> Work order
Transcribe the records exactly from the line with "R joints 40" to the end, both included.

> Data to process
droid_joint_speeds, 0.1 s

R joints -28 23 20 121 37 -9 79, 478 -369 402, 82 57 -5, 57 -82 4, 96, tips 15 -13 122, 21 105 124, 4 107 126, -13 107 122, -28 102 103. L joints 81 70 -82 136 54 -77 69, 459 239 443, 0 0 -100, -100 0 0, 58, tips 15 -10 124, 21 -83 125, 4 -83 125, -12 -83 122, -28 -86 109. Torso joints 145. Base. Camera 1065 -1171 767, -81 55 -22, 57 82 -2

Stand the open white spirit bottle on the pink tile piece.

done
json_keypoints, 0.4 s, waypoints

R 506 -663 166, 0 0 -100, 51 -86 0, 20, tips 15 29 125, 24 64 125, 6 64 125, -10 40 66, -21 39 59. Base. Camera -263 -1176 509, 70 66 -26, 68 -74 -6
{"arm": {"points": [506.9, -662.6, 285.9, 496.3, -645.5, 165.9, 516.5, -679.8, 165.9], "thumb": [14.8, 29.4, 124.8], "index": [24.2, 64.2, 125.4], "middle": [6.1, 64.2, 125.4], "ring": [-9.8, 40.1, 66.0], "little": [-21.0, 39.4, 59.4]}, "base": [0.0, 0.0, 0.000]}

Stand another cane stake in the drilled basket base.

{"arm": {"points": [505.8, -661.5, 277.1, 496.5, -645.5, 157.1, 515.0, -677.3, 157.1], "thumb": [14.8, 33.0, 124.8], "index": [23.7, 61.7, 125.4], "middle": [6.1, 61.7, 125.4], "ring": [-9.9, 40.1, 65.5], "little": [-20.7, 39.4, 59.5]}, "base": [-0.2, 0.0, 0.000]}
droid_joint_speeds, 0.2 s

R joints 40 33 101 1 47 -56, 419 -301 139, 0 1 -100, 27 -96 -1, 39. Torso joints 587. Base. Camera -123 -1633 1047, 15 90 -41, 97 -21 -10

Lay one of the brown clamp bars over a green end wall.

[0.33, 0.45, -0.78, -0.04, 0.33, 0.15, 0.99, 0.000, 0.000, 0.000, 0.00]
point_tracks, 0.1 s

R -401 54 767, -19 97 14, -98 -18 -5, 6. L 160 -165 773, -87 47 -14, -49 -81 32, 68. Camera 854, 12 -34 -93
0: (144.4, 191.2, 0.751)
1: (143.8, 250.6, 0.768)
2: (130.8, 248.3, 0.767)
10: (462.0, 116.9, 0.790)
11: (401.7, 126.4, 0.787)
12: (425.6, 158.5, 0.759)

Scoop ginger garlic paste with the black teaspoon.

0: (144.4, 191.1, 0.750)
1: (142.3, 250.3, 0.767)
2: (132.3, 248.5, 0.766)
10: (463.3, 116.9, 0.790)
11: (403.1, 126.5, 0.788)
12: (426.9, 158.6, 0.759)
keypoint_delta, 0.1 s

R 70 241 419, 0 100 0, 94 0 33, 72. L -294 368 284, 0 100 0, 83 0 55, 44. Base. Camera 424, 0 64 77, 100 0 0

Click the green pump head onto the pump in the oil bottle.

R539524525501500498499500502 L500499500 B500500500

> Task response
R joints 40 33 101 1 47 -56, 419 -301 139, 0 1 -100, 27 -96 -1, 39. Torso joints 587. Base. Camera -123 -1633 1047, 15 90 -41, 97 -21 -10

Lay one of the brown clamp bars over a green end wall.

[0.33, 0.45, -0.78, -0.04, 0.33, 0.15, 0.99, 0.000, 0.000, 0.000, 0.00]
point_tracks, 0.1 s

R -401 54 767, -19 97 14, -98 -18 -5, 6. L 160 -165 773, -87 47 -14, -49 -81 32, 68. Camera 854, 12 -34 -93
0: (144.4, 191.2, 0.751)
1: (143.8, 250.6, 0.768)
2: (130.8, 248.3, 0.767)
10: (462.0, 116.9, 0.790)
11: (401.7, 126.4, 0.787)
12: (425.6, 158.5, 0.759)

Scoop ginger garlic paste with the black teaspoon.

0: (144.4, 191.1, 0.750)
1: (142.3, 250.3, 0.767)
2: (132.3, 248.5, 0.766)
10: (463.3, 116.9, 0.790)
11: (403.1, 126.5, 0.788)
12: (426.9, 158.6, 0.759)
keypoint_delta, 0.1 s

R 70 241 419, 0 100 0, 94 0 33, 72. L -294 368 284, 0 100 0, 83 0 55, 44. Base. Camera 424, 0 64 77, 100 0 0

Click the green pump head onto the pump in the oil bottle.

R539524525501500498499500502 L500499500 B500500500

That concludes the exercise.